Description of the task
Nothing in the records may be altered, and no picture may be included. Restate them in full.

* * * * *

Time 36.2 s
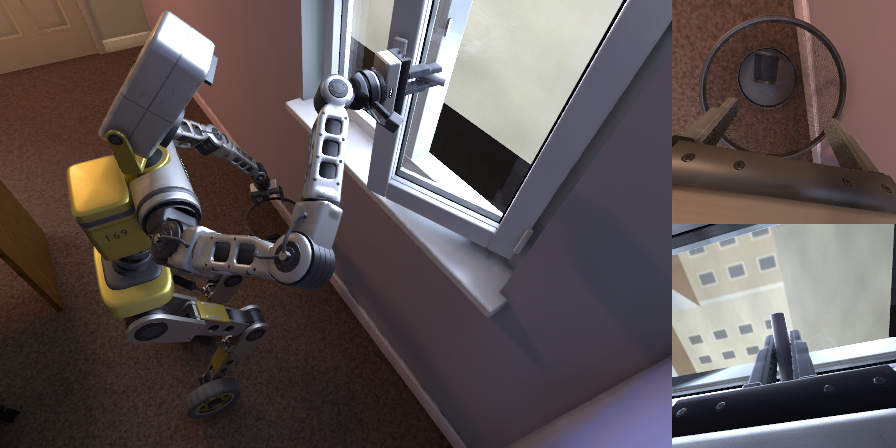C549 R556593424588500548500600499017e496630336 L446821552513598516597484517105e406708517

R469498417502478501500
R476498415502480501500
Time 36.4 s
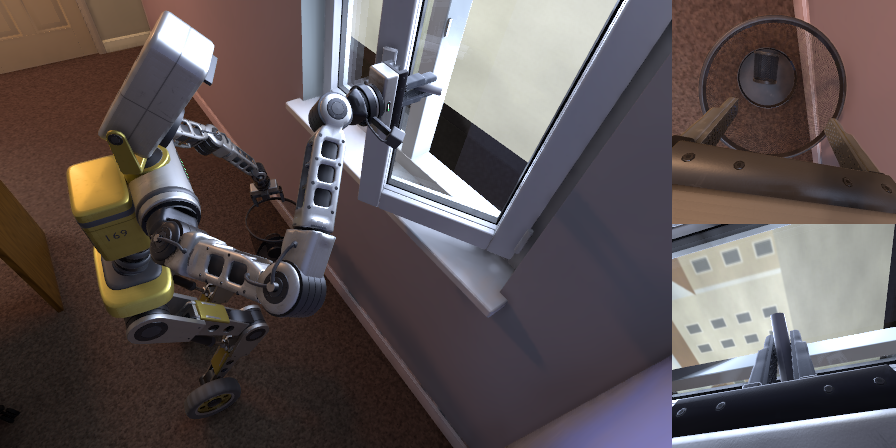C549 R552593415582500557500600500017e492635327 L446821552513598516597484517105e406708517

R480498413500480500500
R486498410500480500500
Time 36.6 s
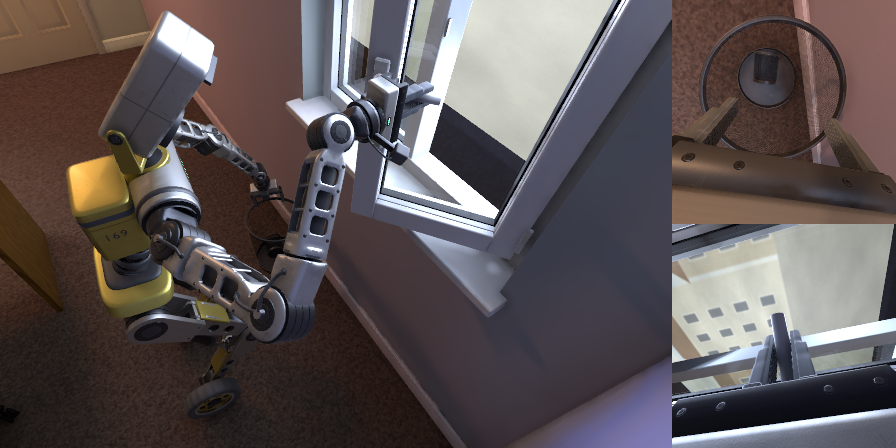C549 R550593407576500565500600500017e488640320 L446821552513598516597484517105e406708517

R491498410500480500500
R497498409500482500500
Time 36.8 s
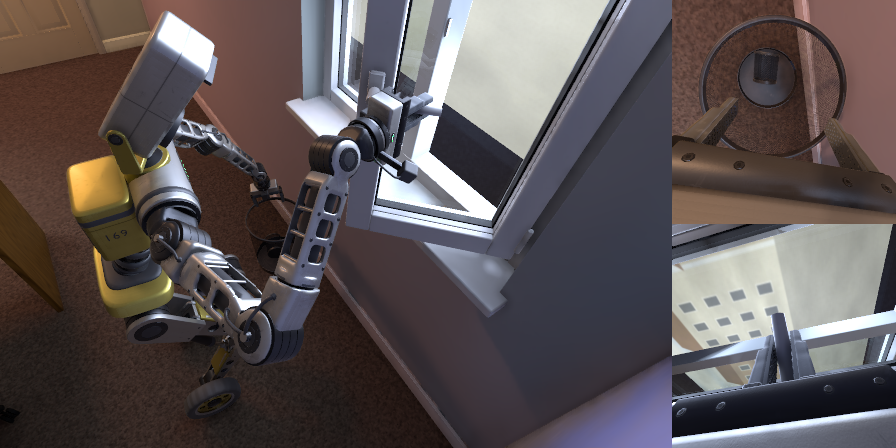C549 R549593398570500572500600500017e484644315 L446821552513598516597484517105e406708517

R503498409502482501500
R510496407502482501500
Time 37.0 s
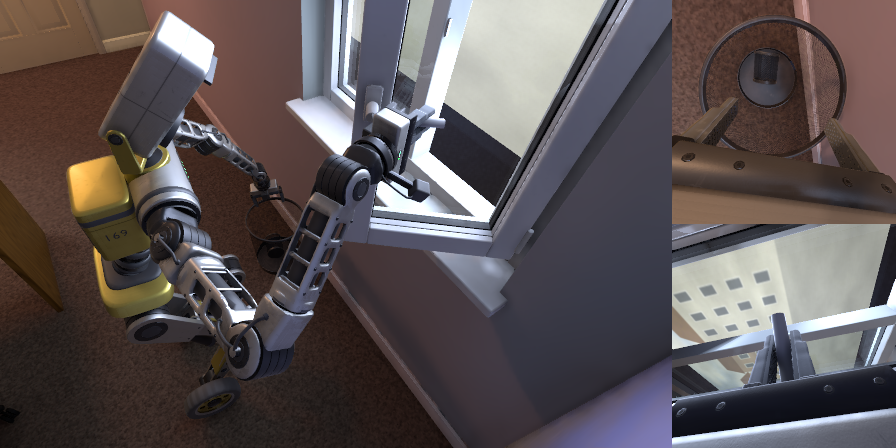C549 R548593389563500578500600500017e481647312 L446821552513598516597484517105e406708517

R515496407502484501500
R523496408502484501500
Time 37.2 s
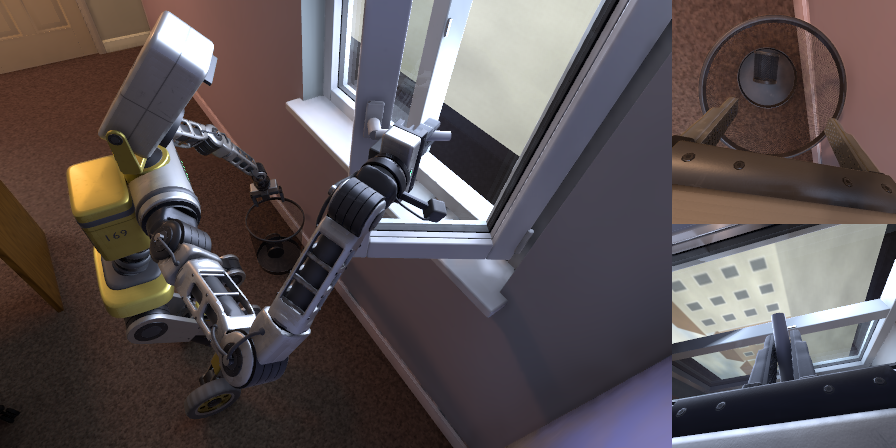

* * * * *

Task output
Time 36.2 s
C549 R556593424588500548500600499017e496630336 L446821552513598516597484517105e406708517

R469498417502478501500
R476498415502480501500
Time 36.4 s
C549 R552593415582500557500600500017e492635327 L446821552513598516597484517105e406708517

R480498413500480500500
R486498410500480500500
Time 36.6 s
C549 R550593407576500565500600500017e488640320 L446821552513598516597484517105e406708517

R491498410500480500500
R497498409500482500500
Time 36.8 s
C549 R549593398570500572500600500017e484644315 L446821552513598516597484517105e406708517

R503498409502482501500
R510496407502482501500
Time 37.0 s
C549 R548593389563500578500600500017e481647312 L446821552513598516597484517105e406708517

R515496407502484501500
R523496408502484501500
Time 37.2 s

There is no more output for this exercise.